Optimizing the Spark INSERT SELECT Statement

The INSERT...SELECT operation can be optimized in the following scenarios:

The INSERT...SELECT operation can be optimized as follows:

When creating a Hive table, set the storage type to Parquet to accelerate execution of the INSERT...SELECT statement.
Use spark-sql or a Spark user in Beeline/JDBCServer mode to execute INSERT...SELECT operations. This eliminates the need for changing the file owner, which quickens INSERT...SELECT statement execution.

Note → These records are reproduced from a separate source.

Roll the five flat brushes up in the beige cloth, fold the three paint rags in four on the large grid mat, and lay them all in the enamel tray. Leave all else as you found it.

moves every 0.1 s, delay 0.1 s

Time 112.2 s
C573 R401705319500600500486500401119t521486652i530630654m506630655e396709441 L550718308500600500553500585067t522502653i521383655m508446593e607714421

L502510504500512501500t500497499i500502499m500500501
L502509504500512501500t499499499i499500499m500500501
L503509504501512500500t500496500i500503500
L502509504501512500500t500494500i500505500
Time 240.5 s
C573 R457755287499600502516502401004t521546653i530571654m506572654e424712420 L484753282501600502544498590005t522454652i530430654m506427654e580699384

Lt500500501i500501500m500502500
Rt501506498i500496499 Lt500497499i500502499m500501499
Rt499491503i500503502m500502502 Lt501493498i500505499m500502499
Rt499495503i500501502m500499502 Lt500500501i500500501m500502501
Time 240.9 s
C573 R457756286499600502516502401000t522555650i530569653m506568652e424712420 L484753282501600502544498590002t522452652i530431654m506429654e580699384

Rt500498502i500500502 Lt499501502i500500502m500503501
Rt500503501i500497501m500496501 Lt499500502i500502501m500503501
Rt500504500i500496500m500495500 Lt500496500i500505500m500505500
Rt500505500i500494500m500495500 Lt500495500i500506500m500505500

In Beeline/JDBCServer mode, an executor and a driver are run by the same user. Because a driver is a part of JDBCServer and JDBCServer is run by a Spark user, the driver is also run by the Spark user. At present, the user of the Beeline client cannot be transparently transmitted to the executor during operation. If a non-Spark user is used, the owner of a file must be changed to the user of the Beeline client, that is, the actual user.
Querying a large number of small files triggers multiple map operations, which generates numerous small output files that are time-consuming to rename. To tackle this problem, you can set spark.sql.files.maxPartitionBytes and spark.files.openCostInBytes to limit the number of bytes read by a partition. This will consolidate multiple small files in a partition, reducing the number of output files and the time needed to rename them. Ultimately, this will shorten the execution time of the INSERT...SELECT statement.